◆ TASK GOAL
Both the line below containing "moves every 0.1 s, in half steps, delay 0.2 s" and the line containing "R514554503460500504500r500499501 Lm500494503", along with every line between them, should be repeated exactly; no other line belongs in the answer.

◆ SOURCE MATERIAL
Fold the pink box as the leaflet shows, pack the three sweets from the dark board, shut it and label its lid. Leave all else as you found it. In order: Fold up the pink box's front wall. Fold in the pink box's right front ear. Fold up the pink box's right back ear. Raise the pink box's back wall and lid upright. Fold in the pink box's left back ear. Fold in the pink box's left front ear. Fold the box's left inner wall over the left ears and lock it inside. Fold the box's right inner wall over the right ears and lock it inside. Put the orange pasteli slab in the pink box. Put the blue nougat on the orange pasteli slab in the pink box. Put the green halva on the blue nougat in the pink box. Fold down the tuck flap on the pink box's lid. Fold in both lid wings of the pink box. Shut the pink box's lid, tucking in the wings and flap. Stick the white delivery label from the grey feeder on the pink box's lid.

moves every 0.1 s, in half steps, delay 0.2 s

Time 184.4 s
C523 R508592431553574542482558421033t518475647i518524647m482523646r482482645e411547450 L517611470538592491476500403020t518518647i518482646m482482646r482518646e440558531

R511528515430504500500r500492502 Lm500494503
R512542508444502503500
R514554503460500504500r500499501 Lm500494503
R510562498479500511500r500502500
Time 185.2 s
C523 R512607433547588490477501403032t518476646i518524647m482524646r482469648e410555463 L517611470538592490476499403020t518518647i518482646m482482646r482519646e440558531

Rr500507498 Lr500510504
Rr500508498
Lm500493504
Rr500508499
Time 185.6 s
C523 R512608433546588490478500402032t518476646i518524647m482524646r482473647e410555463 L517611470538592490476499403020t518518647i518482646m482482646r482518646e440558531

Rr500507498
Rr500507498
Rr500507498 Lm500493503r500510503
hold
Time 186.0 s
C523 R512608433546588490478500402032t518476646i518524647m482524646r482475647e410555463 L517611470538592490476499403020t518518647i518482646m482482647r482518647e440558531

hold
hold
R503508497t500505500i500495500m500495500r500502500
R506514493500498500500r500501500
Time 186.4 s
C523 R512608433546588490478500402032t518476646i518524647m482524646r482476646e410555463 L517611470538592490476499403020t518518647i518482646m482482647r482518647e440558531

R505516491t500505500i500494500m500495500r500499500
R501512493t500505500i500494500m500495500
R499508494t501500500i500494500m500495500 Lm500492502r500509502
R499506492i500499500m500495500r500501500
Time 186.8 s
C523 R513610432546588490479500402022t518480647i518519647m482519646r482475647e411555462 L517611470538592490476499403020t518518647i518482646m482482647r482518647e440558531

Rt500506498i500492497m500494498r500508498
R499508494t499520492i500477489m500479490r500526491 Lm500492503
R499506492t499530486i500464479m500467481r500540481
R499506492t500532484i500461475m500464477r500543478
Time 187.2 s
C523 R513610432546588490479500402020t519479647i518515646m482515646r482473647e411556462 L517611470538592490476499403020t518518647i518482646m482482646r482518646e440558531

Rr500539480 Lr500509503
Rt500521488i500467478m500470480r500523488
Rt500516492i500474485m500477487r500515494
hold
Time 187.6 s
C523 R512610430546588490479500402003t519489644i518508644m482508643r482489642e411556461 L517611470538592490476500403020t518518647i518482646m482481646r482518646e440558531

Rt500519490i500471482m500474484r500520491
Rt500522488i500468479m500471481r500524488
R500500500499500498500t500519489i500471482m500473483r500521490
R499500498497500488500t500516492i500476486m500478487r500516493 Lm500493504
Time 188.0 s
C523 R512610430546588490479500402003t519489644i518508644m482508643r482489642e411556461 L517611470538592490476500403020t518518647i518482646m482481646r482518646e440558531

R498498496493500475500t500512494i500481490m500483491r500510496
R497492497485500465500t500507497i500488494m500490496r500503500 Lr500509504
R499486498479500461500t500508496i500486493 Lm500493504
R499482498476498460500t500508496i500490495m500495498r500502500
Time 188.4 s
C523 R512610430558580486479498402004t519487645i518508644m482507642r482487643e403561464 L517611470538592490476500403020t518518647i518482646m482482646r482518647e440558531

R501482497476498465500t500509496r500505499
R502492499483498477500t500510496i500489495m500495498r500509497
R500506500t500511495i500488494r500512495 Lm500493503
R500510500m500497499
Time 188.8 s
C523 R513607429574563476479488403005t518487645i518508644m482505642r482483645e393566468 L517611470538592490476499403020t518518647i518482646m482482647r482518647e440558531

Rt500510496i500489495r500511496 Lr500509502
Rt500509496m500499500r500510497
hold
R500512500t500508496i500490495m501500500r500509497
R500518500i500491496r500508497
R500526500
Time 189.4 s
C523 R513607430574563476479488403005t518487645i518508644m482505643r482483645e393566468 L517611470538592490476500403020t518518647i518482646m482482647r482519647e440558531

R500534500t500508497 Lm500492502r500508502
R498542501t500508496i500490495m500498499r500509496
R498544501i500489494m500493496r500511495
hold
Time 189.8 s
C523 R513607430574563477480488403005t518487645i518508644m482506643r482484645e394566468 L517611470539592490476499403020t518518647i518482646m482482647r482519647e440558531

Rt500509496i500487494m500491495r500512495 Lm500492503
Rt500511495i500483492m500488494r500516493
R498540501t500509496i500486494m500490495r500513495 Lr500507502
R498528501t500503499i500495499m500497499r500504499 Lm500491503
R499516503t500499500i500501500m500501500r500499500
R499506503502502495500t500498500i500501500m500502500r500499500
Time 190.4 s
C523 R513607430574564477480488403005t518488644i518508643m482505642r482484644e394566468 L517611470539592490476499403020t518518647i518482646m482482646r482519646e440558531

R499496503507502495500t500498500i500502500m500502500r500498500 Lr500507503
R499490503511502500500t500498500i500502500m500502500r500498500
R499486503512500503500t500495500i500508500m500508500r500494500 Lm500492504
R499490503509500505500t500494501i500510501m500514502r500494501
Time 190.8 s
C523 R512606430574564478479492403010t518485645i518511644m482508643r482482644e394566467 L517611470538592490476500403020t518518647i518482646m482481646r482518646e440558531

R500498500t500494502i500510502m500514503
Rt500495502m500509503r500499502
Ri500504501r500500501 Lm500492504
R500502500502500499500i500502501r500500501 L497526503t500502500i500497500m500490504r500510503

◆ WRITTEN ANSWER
moves every 0.1 s, in half steps, delay 0.2 s

Time 184.4 s
C523 R508592431553574542482558421033t518475647i518524647m482523646r482482645e411547450 L517611470538592491476500403020t518518647i518482646m482482646r482518646e440558531

R511528515430504500500r500492502 Lm500494503
R512542508444502503500
R514554503460500504500r500499501 Lm500494503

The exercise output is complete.